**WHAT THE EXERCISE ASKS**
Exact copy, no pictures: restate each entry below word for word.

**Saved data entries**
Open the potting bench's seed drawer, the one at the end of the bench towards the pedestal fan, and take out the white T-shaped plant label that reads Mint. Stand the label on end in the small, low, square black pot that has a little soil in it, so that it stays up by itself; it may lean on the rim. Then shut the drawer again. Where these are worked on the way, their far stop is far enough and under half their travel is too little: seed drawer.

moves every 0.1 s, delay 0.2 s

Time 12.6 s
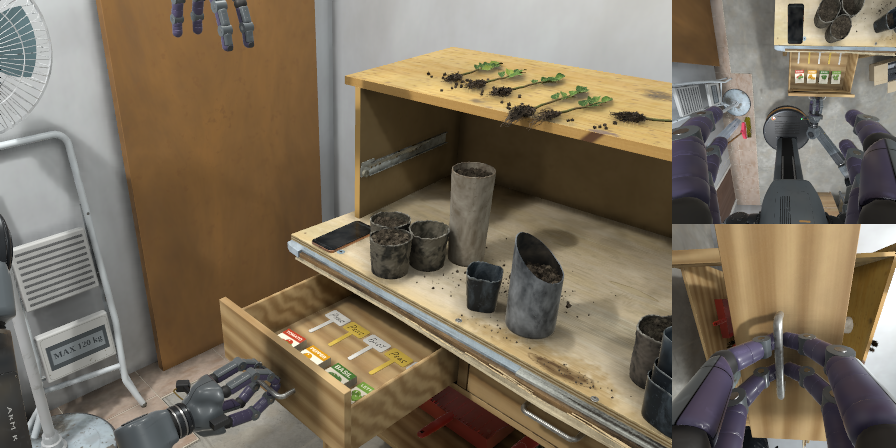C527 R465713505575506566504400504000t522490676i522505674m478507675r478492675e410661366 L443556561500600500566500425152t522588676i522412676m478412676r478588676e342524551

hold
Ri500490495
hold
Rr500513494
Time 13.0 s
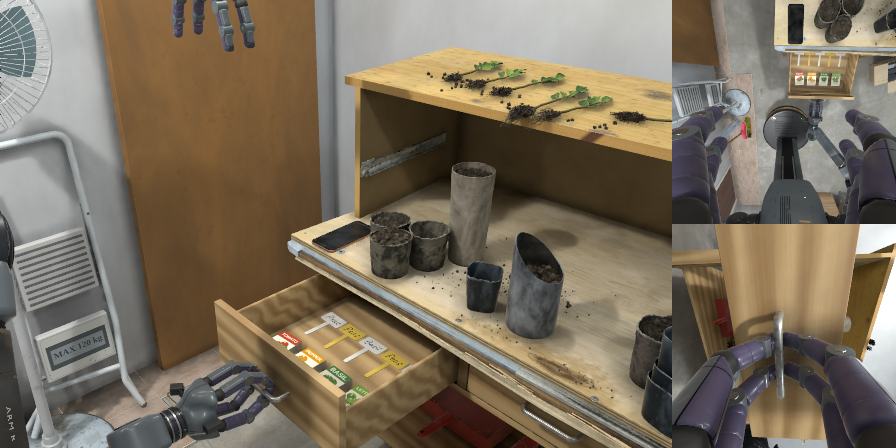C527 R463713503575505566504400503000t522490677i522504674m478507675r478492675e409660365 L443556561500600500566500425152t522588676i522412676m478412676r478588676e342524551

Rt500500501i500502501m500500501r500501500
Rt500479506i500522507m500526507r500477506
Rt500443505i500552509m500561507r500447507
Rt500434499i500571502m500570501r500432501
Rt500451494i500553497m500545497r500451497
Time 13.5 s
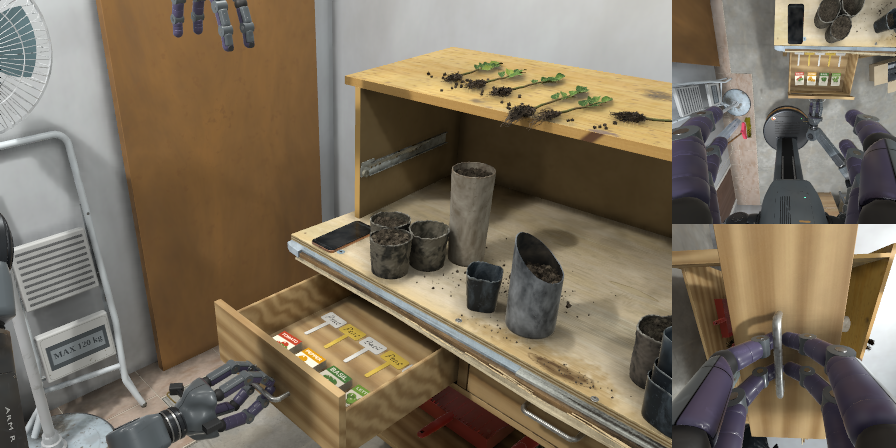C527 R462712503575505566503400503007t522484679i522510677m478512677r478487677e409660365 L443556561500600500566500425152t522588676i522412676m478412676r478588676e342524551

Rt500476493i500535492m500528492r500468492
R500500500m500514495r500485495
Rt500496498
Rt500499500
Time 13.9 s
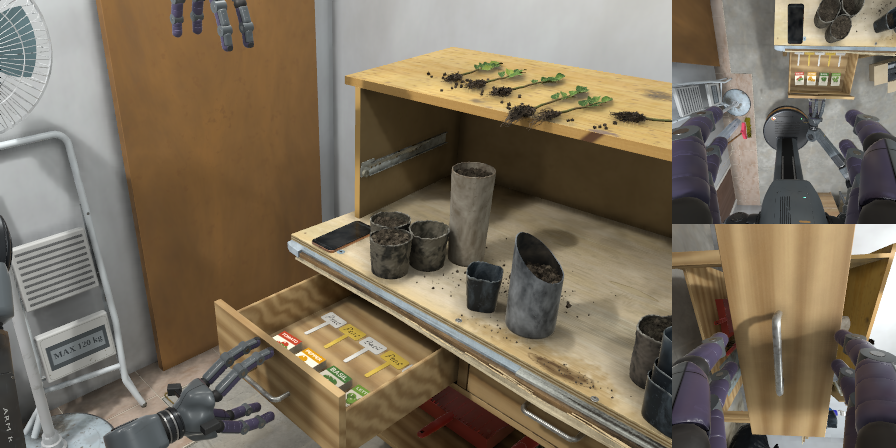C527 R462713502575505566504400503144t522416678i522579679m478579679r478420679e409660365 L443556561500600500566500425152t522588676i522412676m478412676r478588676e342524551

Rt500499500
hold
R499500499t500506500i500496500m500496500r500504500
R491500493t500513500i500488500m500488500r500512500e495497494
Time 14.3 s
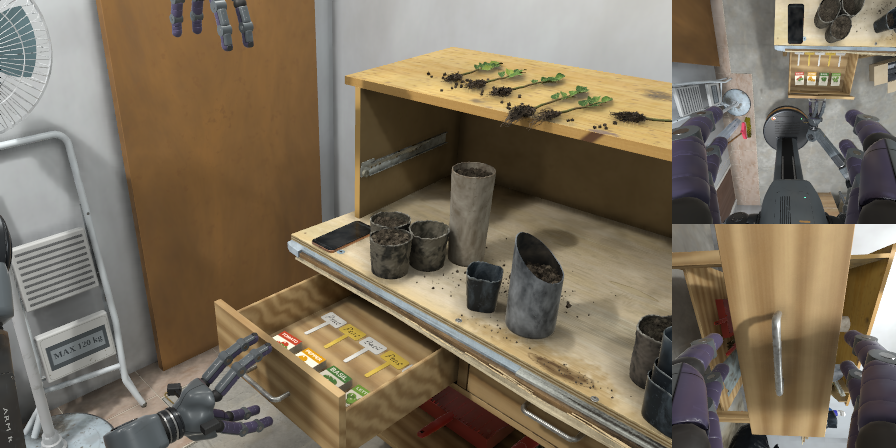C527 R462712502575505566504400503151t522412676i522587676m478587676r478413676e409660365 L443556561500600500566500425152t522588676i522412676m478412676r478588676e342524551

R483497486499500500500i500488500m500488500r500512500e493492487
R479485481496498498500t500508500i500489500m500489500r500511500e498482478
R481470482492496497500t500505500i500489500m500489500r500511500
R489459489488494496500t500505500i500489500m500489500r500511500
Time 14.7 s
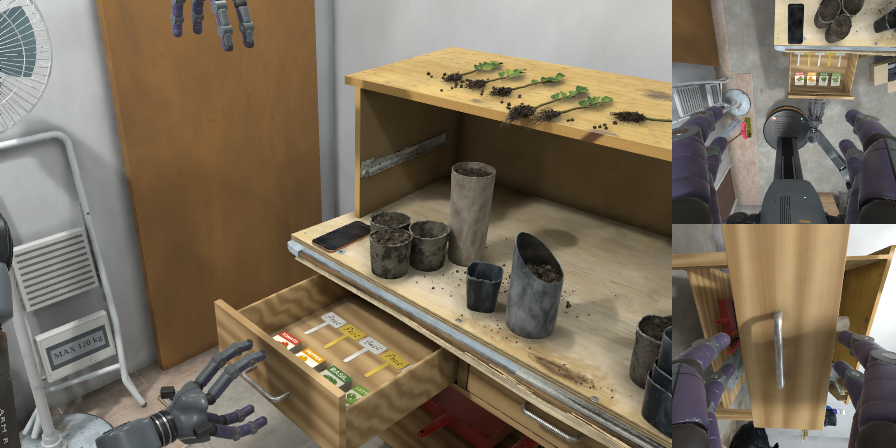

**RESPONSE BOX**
Open the potting bench's seed drawer, the one at the end of the bench towards the pedestal fan, and take out the white T-shaped plant label that reads Mint. Stand the label on end in the small, low, square black pot that has a little soil in it, so that it stays up by itself; it may lean on the rim. Then shut the drawer again. Where these are worked on the way, their far stop is far enough and under half their travel is too little: seed drawer.

moves every 0.1 s, delay 0.2 s

Time 12.6 s
C527 R465713505575506566504400504000t522490676i522505674m478507675r478492675e410661366 L443556561500600500566500425152t522588676i522412676m478412676r478588676e342524551

hold
Ri500490495
hold
Rr500513494
Time 13.0 s
C527 R463713503575505566504400503000t522490677i522504674m478507675r478492675e409660365 L443556561500600500566500425152t522588676i522412676m478412676r478588676e342524551

Rt500500501i500502501m500500501r500501500
Rt500479506i500522507m500526507r500477506
Rt500443505i500552509m500561507r500447507
Rt500434499i500571502m500570501r500432501
Rt500451494i500553497m500545497r500451497
Time 13.5 s
C527 R462712503575505566503400503007t522484679i522510677m478512677r478487677e409660365 L443556561500600500566500425152t522588676i522412676m478412676r478588676e342524551

Rt500476493i500535492m500528492r500468492
R500500500m500514495r500485495
Rt500496498
Rt500499500
Time 13.9 s
C527 R462713502575505566504400503144t522416678i522579679m478579679r478420679e409660365 L443556561500600500566500425152t522588676i522412676m478412676r478588676e342524551

Rt500499500
hold
R499500499t500506500i500496500m500496500r500504500
R491500493t500513500i500488500m500488500r500512500e495497494
Time 14.3 s
C527 R462712502575505566504400503151t522412676i522587676m478587676r478413676e409660365 L443556561500600500566500425152t522588676i522412676m478412676r478588676e342524551

R483497486499500500500i500488500m500488500r500512500e493492487
R479485481496498498500t500508500i500489500m500489500r500511500e498482478
R481470482492496497500t500505500i500489500m500489500r500511500
R489459489488494496500t500505500i500489500m500489500r500511500
Time 14.7 s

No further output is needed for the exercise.